魏攸擡頭看了看蘇僕延,然後雙手不自覺的緊握,心中默唸道,自己能幫的,只能幫到這裡了,新來的屬國都尉,既然剛剛到任就不怕鮮卑的威脅,那麼定然有他與衆不同之處,自己如果要選擇他,也要等一等,看這場大戰他是如何打贏的。
“魏先生。”蘇僕延見魏攸遲遲不開口,提醒道。
“我們不能像尾敦將軍所說,跟鮮卑翻臉。”魏攸臉色不變的開口道。
“嗯。”蘇僕延點點頭,然後轉向一旁,低聲道:“我也是這麼想的,鮮卑勢大,畢竟剛剛在邊塞打贏漢庭,遼東之地又是他們長治久安之地,一時間,就算是檀石槐身死,也不會就這麼輕易的樹倒猢猻散,畢竟他還有兒子和連。”
“和連?”魏攸輕笑一聲,卻沒有表露出來,他當然清楚蘇僕延心向鮮卑的分量,所以他才故意這麼順着蘇僕延說,先穩住蘇僕延,然後等新任的屬國都尉打敗城外來犯的鮮卑,剩下的一切都好說。
“那我們現在就揭竿而起,裡應外合?”尾敦不明的問道。
“當然不是。”魏攸跨前一步,進而解釋道:“我以爲,我們現在易靜不宜動。”
“什麼叫易靜不宜動?”蘇僕延不解的看向魏攸。
“大人,不要忘了,這檀石槐此行的目的,他是想來我烏丸,進而跟咱們結盟的,如今,他卻死在咱們的城內,大人,你說鮮卑人會怎麼看?”
“當然……會認爲咱們勾結新任都尉,故意詐他們入城。”尾敦起身,信誓旦旦的回道。
“他們……不會,這麼笨吧?”蘇僕延有些疑慮的看向魏攸。
“呵呵。”魏攸嘴角邪邪一笑,然後道:“笨不笨,這個不知道,只怕別有用心的人挑撥。”
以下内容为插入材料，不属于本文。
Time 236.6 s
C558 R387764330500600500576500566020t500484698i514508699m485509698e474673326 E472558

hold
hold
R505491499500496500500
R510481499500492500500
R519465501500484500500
“那麼說,咱們要投靠這新來的都尉?”尾敦把蘇僕延想要問的話,全部問出。
“不。”魏攸本是揹着的身子,猛地轉回身看着蘇僕延,然後淡定的說道:“以新任都尉的手段,咱們就這麼過去,只怕適得其反,沒有寸功,恐怕咱們也會被人看扁。”
“嗯。”蘇僕延點點頭,用手穩了穩自己身邊的扶手。沉吟許久,道:“不過這麼靜待,也不是辦法,以後終究是要受制於人的。”
魏攸心神一頓,沒想到蘇僕延竟然也看到了以後的事情,只有邁前一步,然後道:“大人,有沒有想到,如果我們冒然選擇,錯誤之後,面對的可是兩個強大的敵人,鮮卑和大漢,都不是烏丸人能抵抗的,更何況……”
“更何況,我僅僅有遼東一地烏丸,唉!”蘇僕延負手仰望,然後嘆道:“丘力居現在日益強大,恐怕烏丸大單于的位置。”
“大人,即要想聯手,也要等着他們分出勝負。”
蘇僕延不甘的起身走到窗前,負手而後,然後看着窗外減小的雨水,苦笑的低嘆一聲,“不過沒有想到,這個新來的都尉竟然有如此魄力,我還真是小覷了他!”
“呵呵,不是小覷,是我們低估了一個民族的決心。”
“民族的決心。”蘇僕延掂量回味了一下,然後點點頭,迷茫的說道:“那又是哪個民族的決心?”
魏攸一怔,旋即想起皇甫岑在點將臺上的那番講話。
凡大漢境內,皆爲大漢子民。
蘇僕延緩和一下氣氛,開口道:“不過,經此一事,皇—甫—岑這三個字將會名揚天下。”